Behandeling van complexe en zeldzame aandoeningen moet in referentiecentra
Het Intermutualistisch Agentschap (IMA) wil niet dat ziekenhuizen nog langer jaarlijks slechts één geval van een complexe en zeldzame aandoening behandelen omdat ze op die manier niet over de nodige expertise kunnen beschikken. En dat heeft een lagere overlevingskans van de patiënt tot gevolg.
Het Federaal Kenniscentrum voor de Gezondheidszorg (KCE) bestudeerde het aantal behandelingen tussen 2006 en 2012 voor pancreas- en slokdarmkanker in België. Dit zijn complexe en zeldzame aandoeningen met
jaarlijks respectievelijk 1.500 en 1.000 nieuwe patiënten. Uit die studie bleek dat de overlevingskans stijgt wanneer de behandeling gebeurt in een ziekenhuis waar jaarlijks minstens 20 van deze ingrepen gebeuren. Zo’n ziekenhuis is dan een referentiecentrum.

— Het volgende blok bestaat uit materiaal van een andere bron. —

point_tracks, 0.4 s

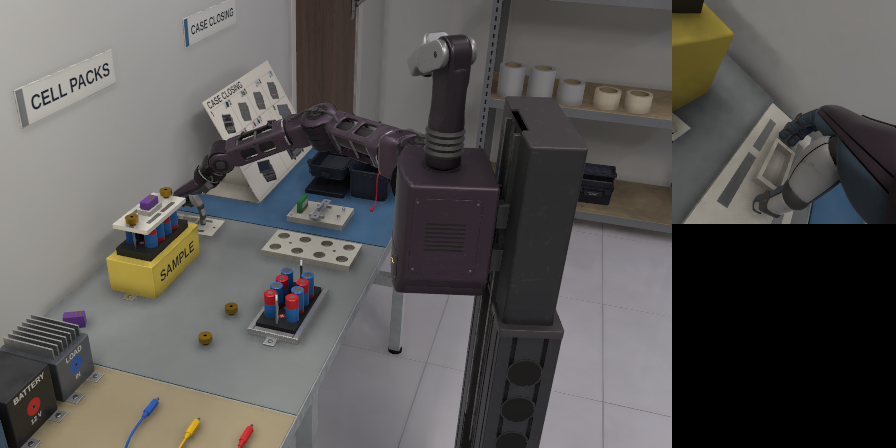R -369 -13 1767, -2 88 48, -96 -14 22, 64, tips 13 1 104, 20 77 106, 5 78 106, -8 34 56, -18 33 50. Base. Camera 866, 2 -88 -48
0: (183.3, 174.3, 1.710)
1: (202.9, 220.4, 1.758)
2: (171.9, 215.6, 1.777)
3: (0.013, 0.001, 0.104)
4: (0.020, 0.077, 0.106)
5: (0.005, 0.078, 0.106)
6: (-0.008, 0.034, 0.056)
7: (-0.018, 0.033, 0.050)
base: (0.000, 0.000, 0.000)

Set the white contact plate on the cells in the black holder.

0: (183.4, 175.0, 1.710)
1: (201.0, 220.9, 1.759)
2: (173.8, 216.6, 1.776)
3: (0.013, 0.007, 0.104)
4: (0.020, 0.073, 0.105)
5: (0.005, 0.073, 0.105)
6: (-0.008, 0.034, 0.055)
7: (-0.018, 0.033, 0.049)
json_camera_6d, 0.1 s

Uit cijfers van het IMA blijkt nu dat 44 ziekenhuizen jaarlijks slechts één slokdarmkankerbehandeling uitvoeren, 21 ziekenhuizen tussen de 6 en de 19 behandelingen uitvoeren en dat slechts drie ziekenhuizen meer dan 20 behandelingen uitvoeren en dus een referentiecentrum zijn. Voor pancreaskanker gaat het jaarlijks om één behandeling in 49 ziekenhuizen, tussen de 6 en 19 in 31 ziekenhuizen en negen ziekenhuizen met meer dan 20 behandelingen per jaar.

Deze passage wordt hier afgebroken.